Ele foi líder estudantil, elaborou críticas de cinema no rádio e criou peças de teatro. Entrou na luta armada contra a ditadura militar. Com Lamarca, fez treinamento para guerrilha no Vale do Ribeira. Participou de dois sequestros de embaixadores. Na clandestinidade, nunca foi preso. Em Paris, trabalhou numa sauna gay: massagista, garçom, caixa, leão de chácara, gerente, porteiro. De volta ao Brasil, entrou de cabeça no movimento pela redemocratização. Assumiu a linha de frente pelos direitos dos homossexuais e lutou pelo apoio aos doentes de Aids: a solidariedade e o abraço eram suas formas de combate contra a discriminação, o isolamento e o preconceito.
Essa múltipla trajetória é de Herbert Eustáquio de Carvalho, conhecido como Herbert Daniel, e está em “Revolucionário e Gay – A Vida Extraordinária de Herbert Daniel”, de James Green. Professor de história latino-americana na Brown University (EUA), o autor falou ao TUTAMÉIA sobre o livro (editado pela Civilização Brasileira) e a situação política brasileira.

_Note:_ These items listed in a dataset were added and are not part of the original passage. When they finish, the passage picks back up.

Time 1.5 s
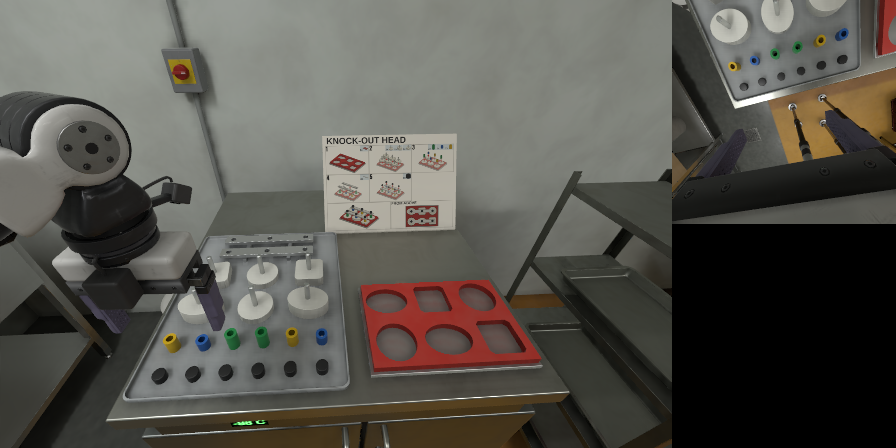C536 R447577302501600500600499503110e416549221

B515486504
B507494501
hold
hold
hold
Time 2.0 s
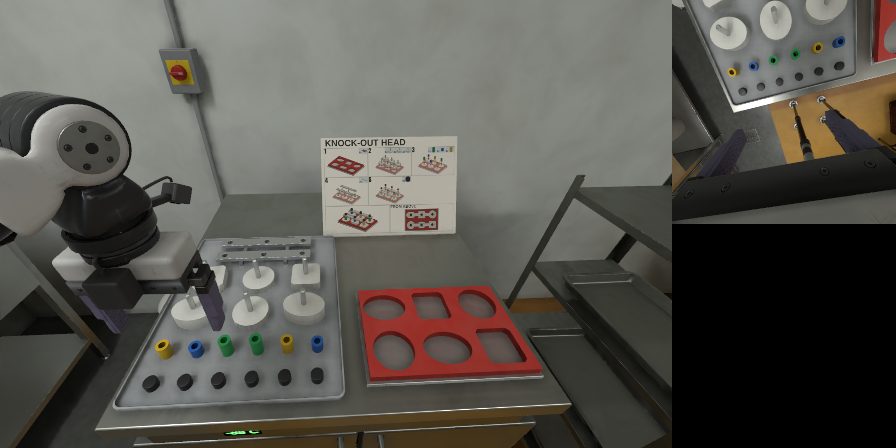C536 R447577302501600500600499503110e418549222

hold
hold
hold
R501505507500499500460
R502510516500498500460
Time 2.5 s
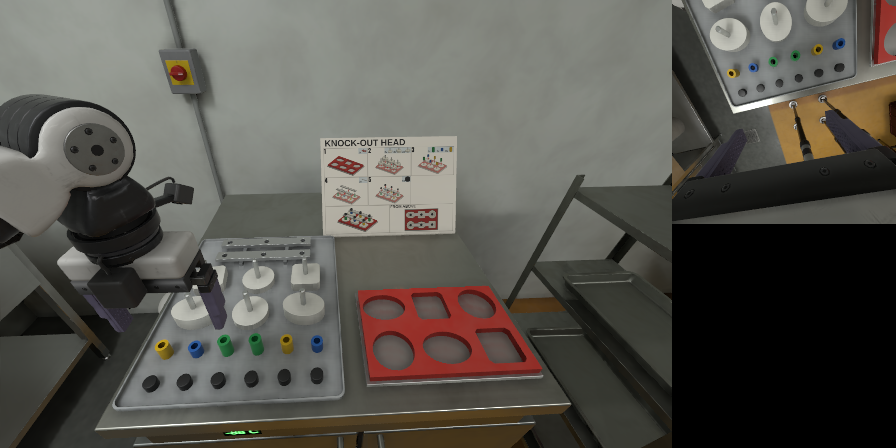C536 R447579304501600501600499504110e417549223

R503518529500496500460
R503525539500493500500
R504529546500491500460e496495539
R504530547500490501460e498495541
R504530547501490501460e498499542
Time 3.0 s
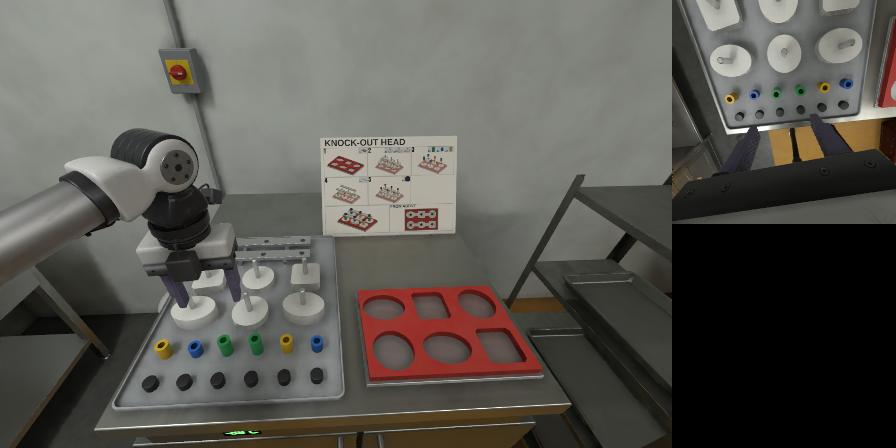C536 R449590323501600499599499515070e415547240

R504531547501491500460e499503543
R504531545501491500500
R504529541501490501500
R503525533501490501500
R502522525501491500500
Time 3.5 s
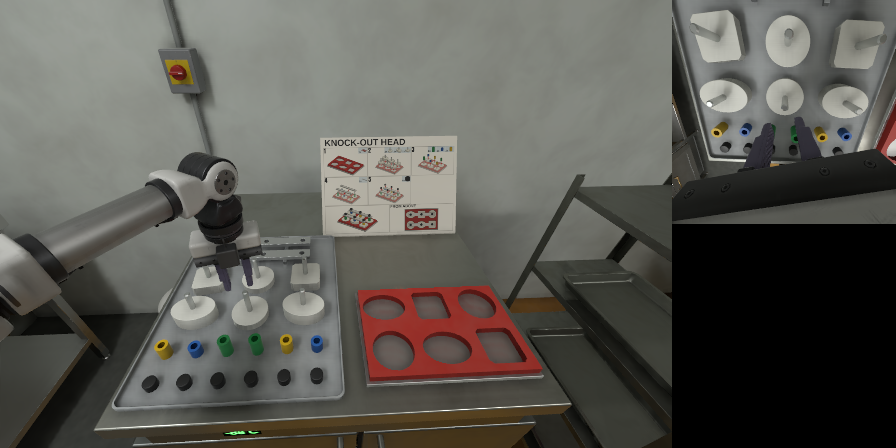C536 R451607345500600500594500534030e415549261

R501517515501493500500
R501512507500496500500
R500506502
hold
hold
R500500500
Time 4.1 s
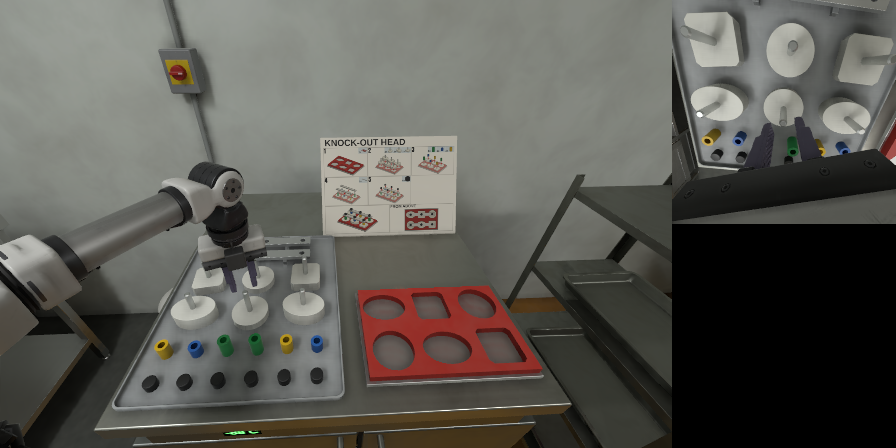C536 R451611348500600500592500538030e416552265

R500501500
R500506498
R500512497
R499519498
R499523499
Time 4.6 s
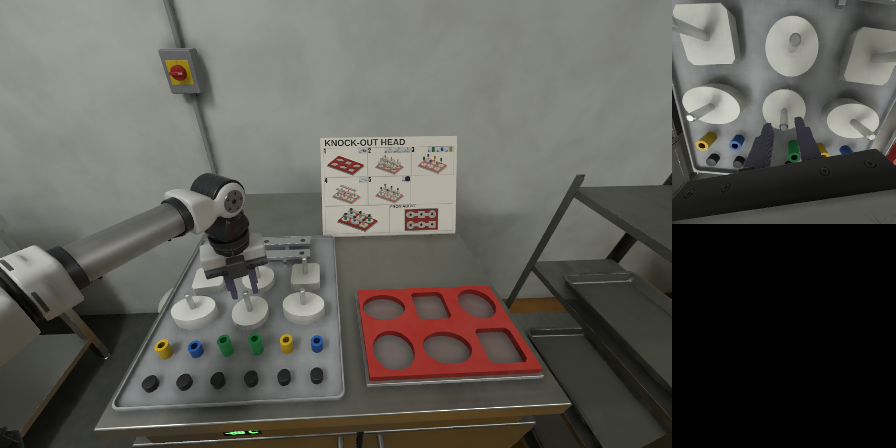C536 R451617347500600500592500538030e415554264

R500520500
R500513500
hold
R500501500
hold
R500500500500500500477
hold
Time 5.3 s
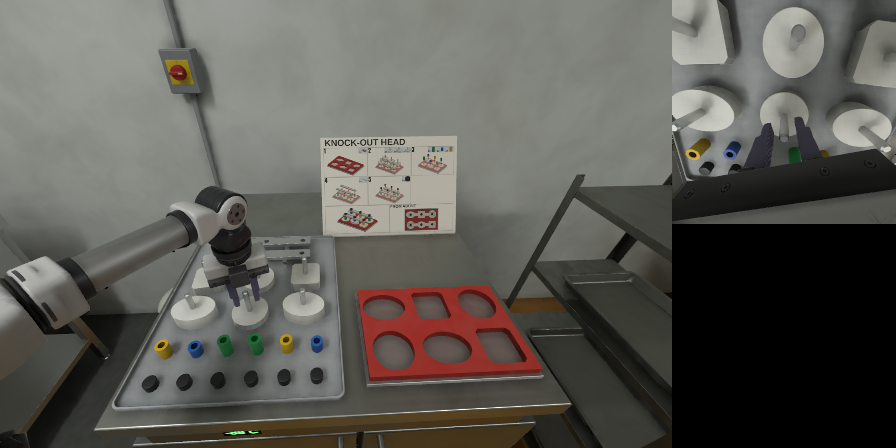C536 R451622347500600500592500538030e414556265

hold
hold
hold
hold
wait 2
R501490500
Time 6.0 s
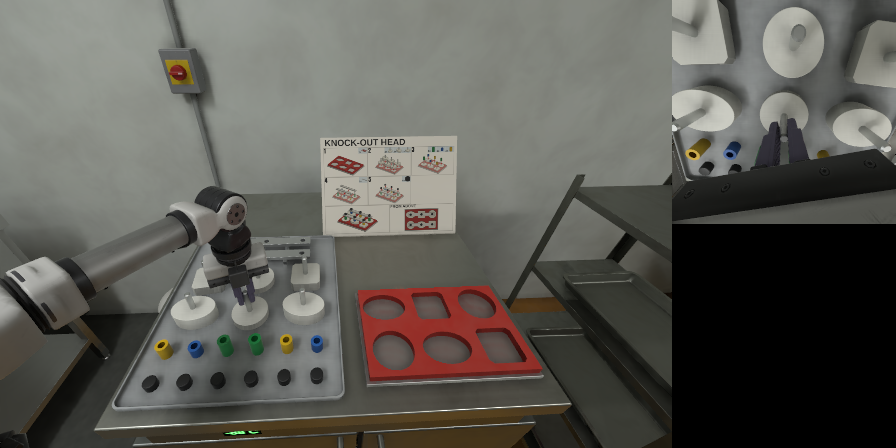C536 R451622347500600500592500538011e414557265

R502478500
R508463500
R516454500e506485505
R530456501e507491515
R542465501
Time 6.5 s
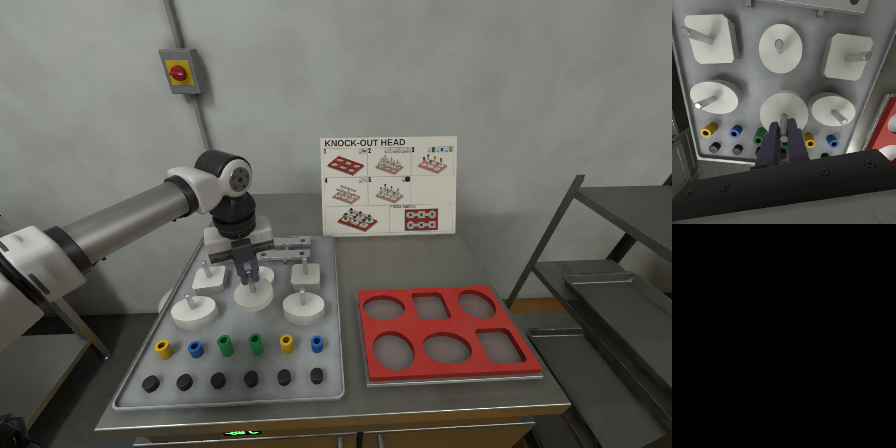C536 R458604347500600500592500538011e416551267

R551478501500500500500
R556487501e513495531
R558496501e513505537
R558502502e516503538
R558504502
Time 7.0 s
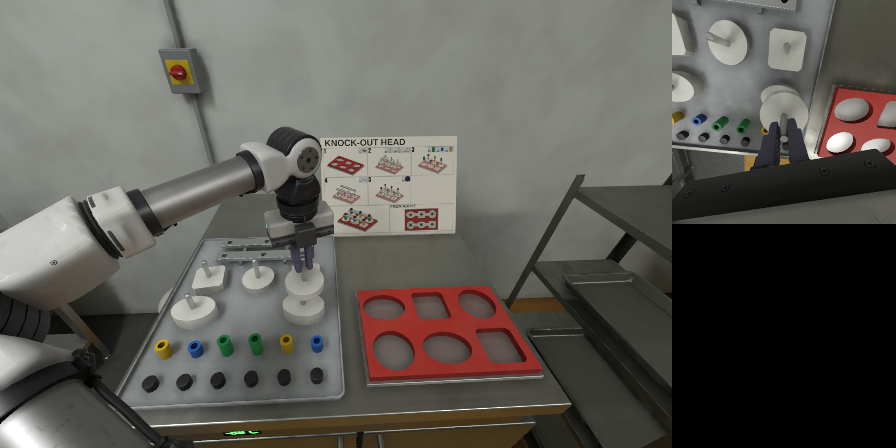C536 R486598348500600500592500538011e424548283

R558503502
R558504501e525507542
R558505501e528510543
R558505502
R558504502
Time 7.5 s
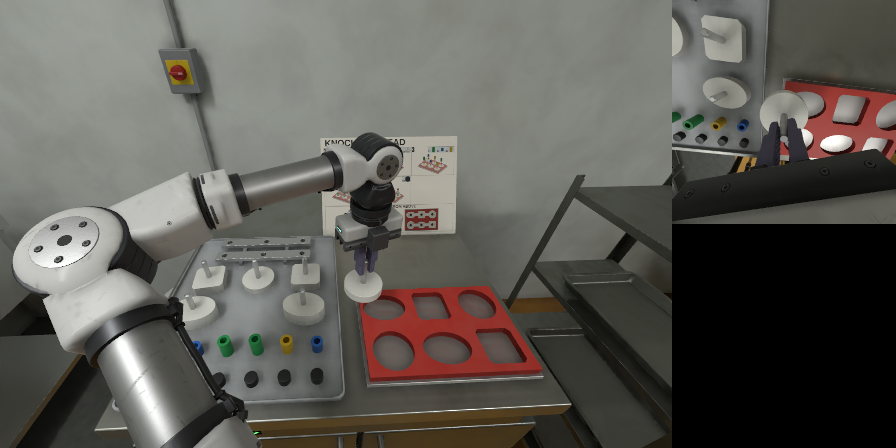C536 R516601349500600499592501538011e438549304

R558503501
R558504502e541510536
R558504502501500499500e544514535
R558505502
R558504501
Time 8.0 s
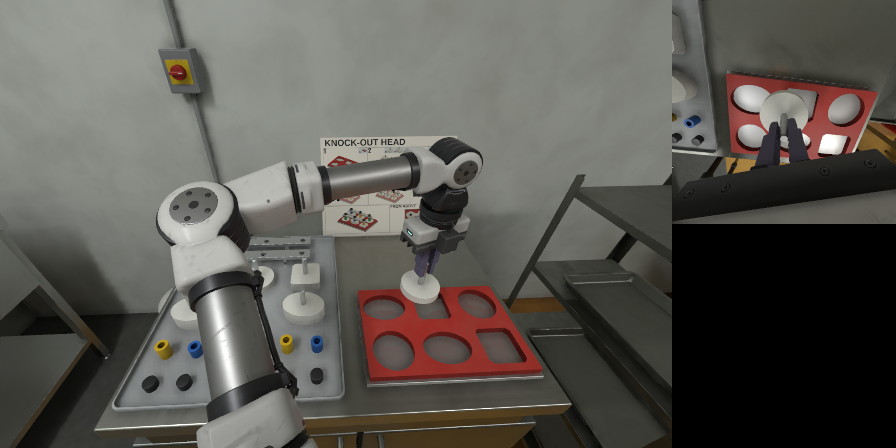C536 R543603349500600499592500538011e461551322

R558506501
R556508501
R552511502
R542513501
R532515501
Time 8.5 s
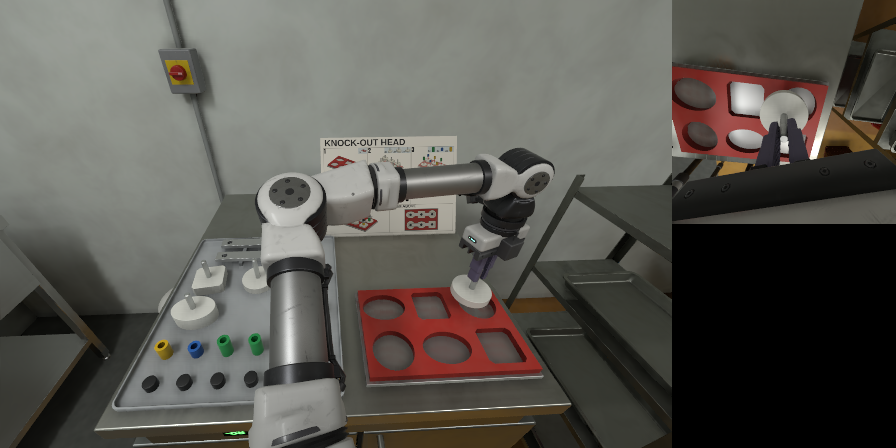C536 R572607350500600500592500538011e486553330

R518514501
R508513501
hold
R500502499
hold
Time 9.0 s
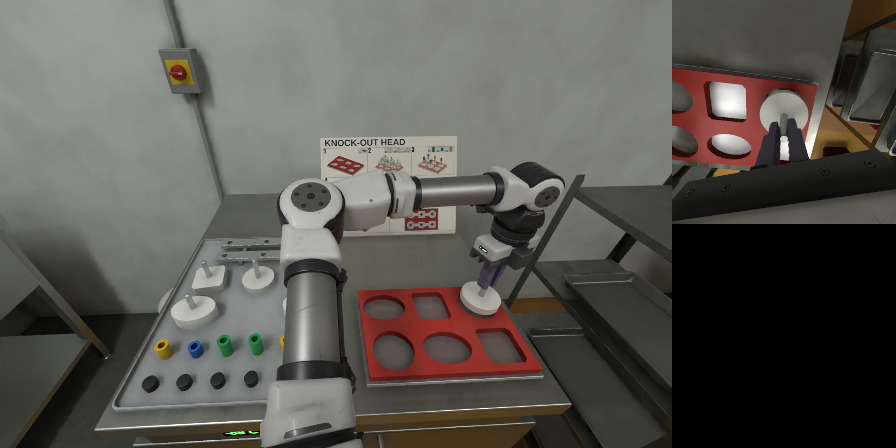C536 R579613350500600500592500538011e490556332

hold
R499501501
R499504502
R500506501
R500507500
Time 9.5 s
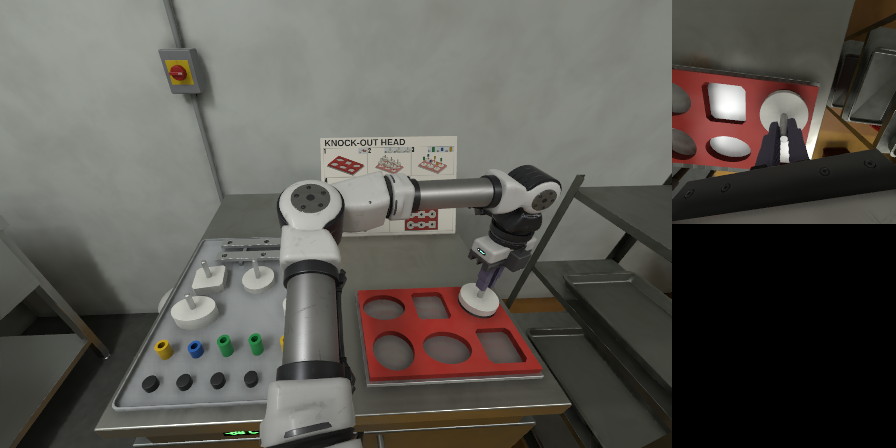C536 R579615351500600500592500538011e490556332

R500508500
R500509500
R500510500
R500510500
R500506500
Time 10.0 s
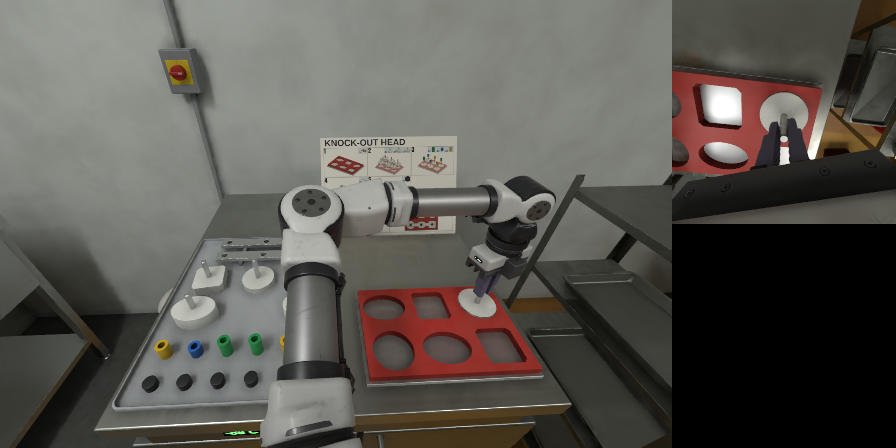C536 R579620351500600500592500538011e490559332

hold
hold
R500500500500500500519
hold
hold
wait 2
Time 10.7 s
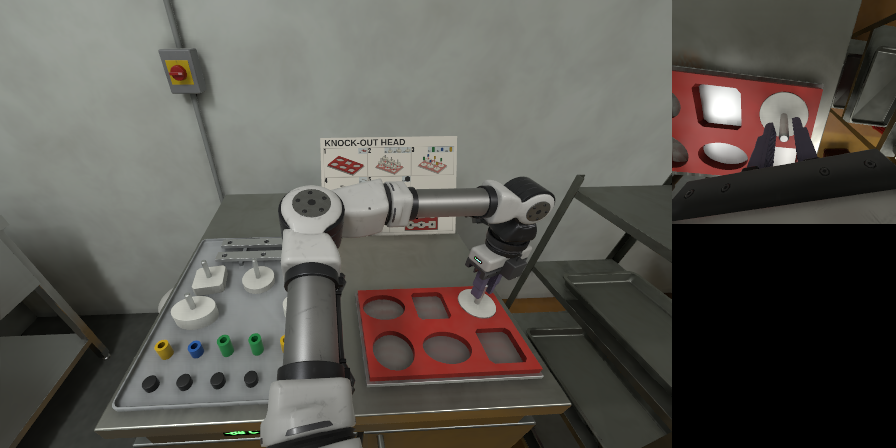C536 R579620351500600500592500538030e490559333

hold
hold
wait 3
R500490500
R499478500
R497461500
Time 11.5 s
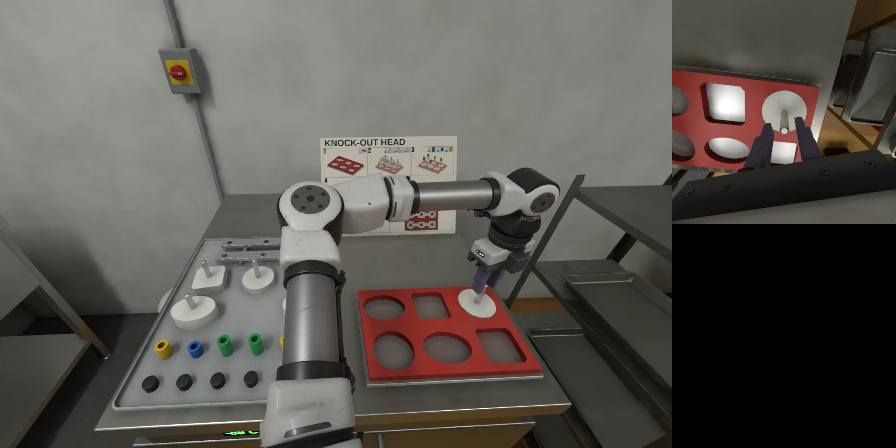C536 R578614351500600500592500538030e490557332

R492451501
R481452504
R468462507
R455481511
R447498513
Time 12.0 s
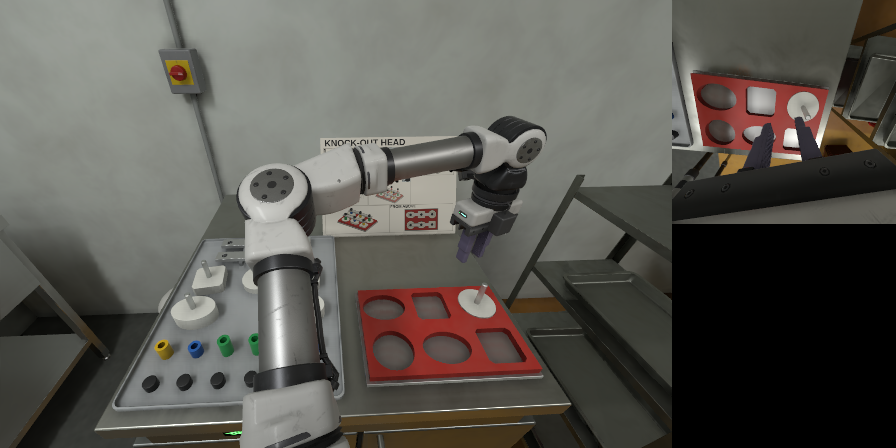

A obra traz depoimento da presidenta Dilma Rousseff, que militou com Daniel. “Vivíamos a opção pela luta armada e compartilhamos convicções, confidências e sonhos. Ficamos muito amigos e assisti no dia a dia daqueles tempos a sua progressiva transformação em Herbert Daniel”, escreve Dilma na orelha do livro.
Ao TUTAMÉIA, Green dá detalhes dessa metamorfose (acompanhe no vídeo acima). Trata das angústias do militante que, em certo momento, resolve reprimir sua sexualidade em nome da luta revolucionária. Depois, confronta paradigmas conservadores para amplificar o debate por direitos LGBTs. Expõe os embates políticos e o contexto ditatorial que buscava esmagar uma geração em busca da liberdade.
Diretor da Brown’s Brazil Iniciative e do Opening the Archives Project e diretor-executivo da Brazilian Studies Association, Green, nascido em 1951, é ativista da causa LGBT. Atuou contra a Guerra do Vietnã e acabou se interessando pela América Latina, onde ele achava que os EUA poderiam provocar um novo conflito. Viveu no Brasil entre 1976 e 1982.


Na entrevista, Green fala de sua preocupação com o avanço da direita no Brasil e no mundo. Diz que políticos de direita –como Trump, Le Pen e Bolsonaro– trabalham com o medo:
“Conseguem uma base de pessoas, de classe média baixa, com medo e com paranoias de que o outro vai dominar o mundo. E isso é perigoso não só pela possibilidade de acabar com as conquistas dos últimos quarenta anos, mas para levar o mundo para o fascismo”. E acrescenta:
“Digo isso com muito cuidado. Porque é muito perigoso fazer analogias com o que aconteceu nos anos 1930 e 1940. São situações diferentes; analogias simplificadas podem desvalorizar tanto a realidade do passado quanto não entender a realidade do presente, fazendo comparações que não batem. Mas é muito preocupante. O fato de Bolsonaro ter um apelo no país é muito preocupante para o Brasil. Se 20% da população está apoiando essa ideia é muito pior do que a UDN dos governos entre 1945 e 1964 tinham. Ou que o integralismo durante os anos 1930.”
Green é um ativista contra o golpe que derrubou a presidenta Dilma Rousseff. Com ela, percorreu os EUA para denunciar o impeachment. Agora, protesta contra a prisão do presidente Lula, apontando a farsa do processo judicial do Triplex.
“A democracia está em risco desde 2016, desde o golpe. Ainda está em risco e vai ficar mais em risco. O fato de Bolsonaro ter tanto apoio é indicação de que está em risco. Fizeram o golpe para derrubar Dilma e não deixar Lula ser candidato. Depois vão deixar o PT ter candidato? Não sei. Espero que as Forças Armadas fiquem tranquilas, sem pensar na necessidade de intervenção na sociedade, mas pode acontecer. Pode ter situações muito piores do que Temer no governo nos próximos anos”.
Ao TUTAMÉIA, Green fala dos cenários eleitorais (compara com a eleição de 1945, em que Getúlio Vargas transferiu votos para o seu candidato no último momento), do avanço conservador, da luta LGBT.